Hay muchas veces donde confiar en Dios no es tarea fácil por las dificultades que se nos presentan. Tratamos de buscar soluciones rápidas que hagan que todo vuelva a la normalidad para vivir así sin grandes sobresaltos, pero esas situaciones que se nos escapan de las manos hacen que nos inquietemos y nos pongamos nerviosos y que confiar plenamente en el Señor cueste un poco más. Mientras los enemigos acechan estamos en tensión, preocupados, agobiados, pensando que las cosas no funcionan y por instinto solemos ir a lo que siempre nos ha funcionado y nos da estabilidad. Buscamos nuestros puntos de seguridad que hacen que podamos recuperar momentáneamente esa calma que el imprevisto nos ha provocado.
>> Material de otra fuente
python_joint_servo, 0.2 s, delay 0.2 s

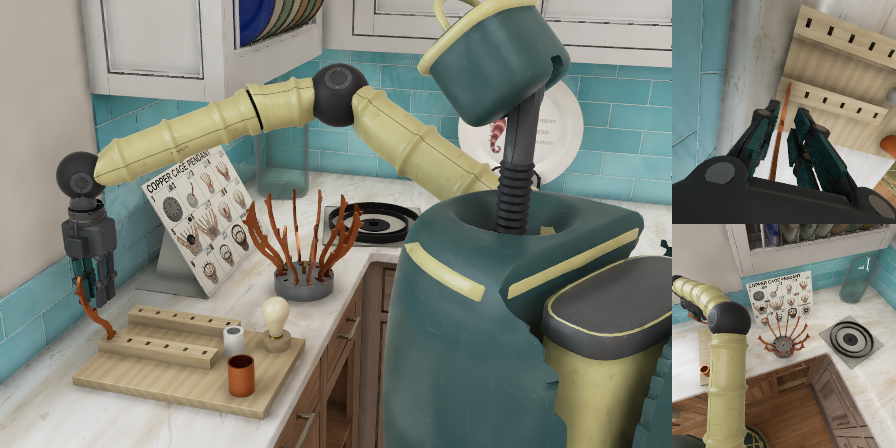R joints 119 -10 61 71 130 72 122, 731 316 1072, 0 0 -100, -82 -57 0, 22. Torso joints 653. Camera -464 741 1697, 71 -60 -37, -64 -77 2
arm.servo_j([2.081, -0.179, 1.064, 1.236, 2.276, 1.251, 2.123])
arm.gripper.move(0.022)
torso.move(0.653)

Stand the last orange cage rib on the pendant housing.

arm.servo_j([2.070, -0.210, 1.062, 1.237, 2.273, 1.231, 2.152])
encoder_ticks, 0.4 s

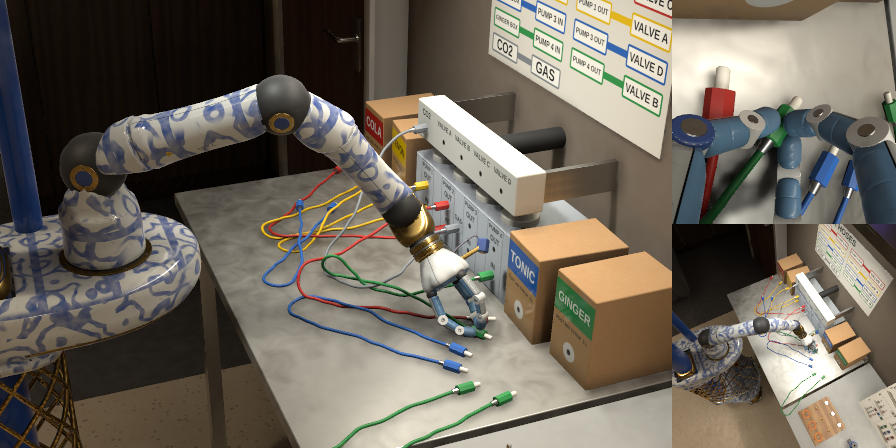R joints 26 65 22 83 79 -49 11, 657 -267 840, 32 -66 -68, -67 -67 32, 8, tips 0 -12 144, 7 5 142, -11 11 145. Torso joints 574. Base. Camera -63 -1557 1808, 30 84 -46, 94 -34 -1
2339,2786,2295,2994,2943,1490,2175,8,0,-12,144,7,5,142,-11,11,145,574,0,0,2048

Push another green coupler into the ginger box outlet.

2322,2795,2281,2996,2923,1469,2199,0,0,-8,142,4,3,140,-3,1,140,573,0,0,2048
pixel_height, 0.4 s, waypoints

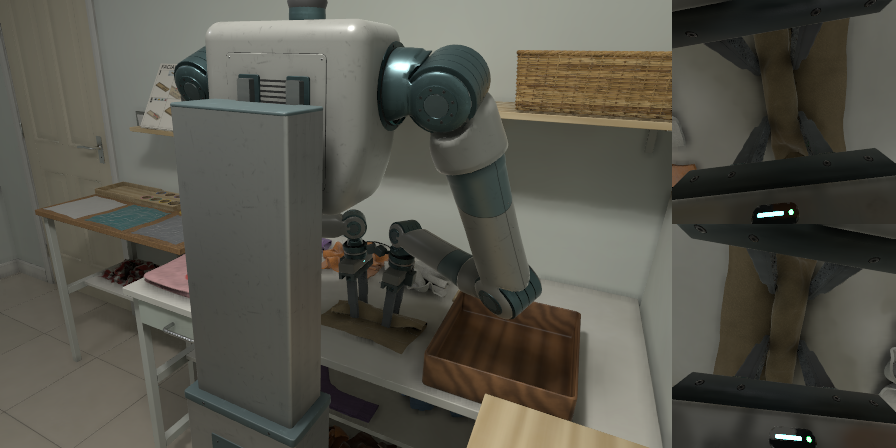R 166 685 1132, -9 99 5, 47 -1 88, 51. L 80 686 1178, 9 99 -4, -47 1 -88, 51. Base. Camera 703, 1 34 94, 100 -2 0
En estas situaciones que el Señor sea el centro de tu vida es vital, porque sin darnos cuenta corremos el riesgo de retirarle y confiar más en lo inmediato, en nuestras propias fuerzas y en las posibles soluciones que nos vienen a la cabeza, relegando a Dios a un segundo plano en nuestro orden de prioridades, pensando que Él no nos va a ayudar en nada y cargándole con todo el peso de nuestra culpa. No dejes que tu fe se debilite y abandónate en las manos de Dios que sabes que en ningún momento te va a dejar.
No subestimes a Dios. Los creyentes corremos el riesgo de caer en esta falta, porque le dedicamos poco tiempo a lo largo de nuestro día a día. Nos cuesta trabajo pararnos para reflexionar, orar en tranquilidad y no saborear el tiempo que le dedicamos como debiéramos. Rezar no puede ser una tarea más de nuestro día. A Dios le tenemos que conocer muy bien para poder amarle muy bien. Si a Dios le conocemos mal, le amaremos mal porque no le escuchamos suficiente, no le entendemos y no llegamos a descubrir todo lo que nos quiere dar y aportar para nuestra vida.
Si tienes problemas y dificultades no puedes seguir subestimando a Dios. Da un cambio radical a tu vida, pasa más tiempo con Él y deja que Él sea quien te hable en el silencio de tu corazón y de tu mente. Hay veces que hacemos justo lo contrario: cuanto peor estamos, menos rezamos. Te aseguro que no es tiempo perdido y que poco a poco empezarás a notar cómo los agobios y preocupaciones se van transformando, y no precisamente por ti. Que la Palabra de Dios vaya poco a poco remojando toda tu vida, cada uno de sus rincones, para que así nada quede sin pasar por el filtro del Señor. Seguramente al principio te costará trabajo hacer silencio en tu interior; encontrar la paz y la serenidad en tu alma, es normal, pero insiste y persevera.
No subestimes a Dios orando solo con los labios o con palabras frías, sino con el corazón. Que todo lo que le digas a Dios sea desde lo más profundo de tu ser, que es siempre lo más sincero que le puedes decir, aunque al principio solo te nazcan reproches. Dios te conoce y sabe lo que necesitas. Y si amas a Dios es porque Él es quien te deja amarle. Lo dice el apóstol San Juan: «Nosotros amemos a Dios, porque Él nos amó primero. Si alguno dice: “Amo a Dios”, y aborrece a su hermano, es un mentiroso; pues quien no ama a su hermano, a quien ve, no puede amar a Dios, a quien no ve» (1 Jn 4, 19-20). El amor a Dios no puede ir separado del amor a los hermanos. Para amar a Dios tenemos que amar a los hermanos. Y si a unos los amamos y a otros no, entonces no estamos amando a Dios totalmente, solamente de una forma parcial e interesada.
Por eso no subestimes a Dios y deja que Él sea quien te transforme y cambie tu vida. No vivas ajeno a Él confiando más en tu autosuficiencia y en tus capacidades personales. Nadie puede con todas las situaciones de la vida, siempre en algún momento necesitamos ayuda. Por eso pídele a Dios un corazón dócil capaz de dejarte ayudar para que Dios haga en tu vida posible lo imposible.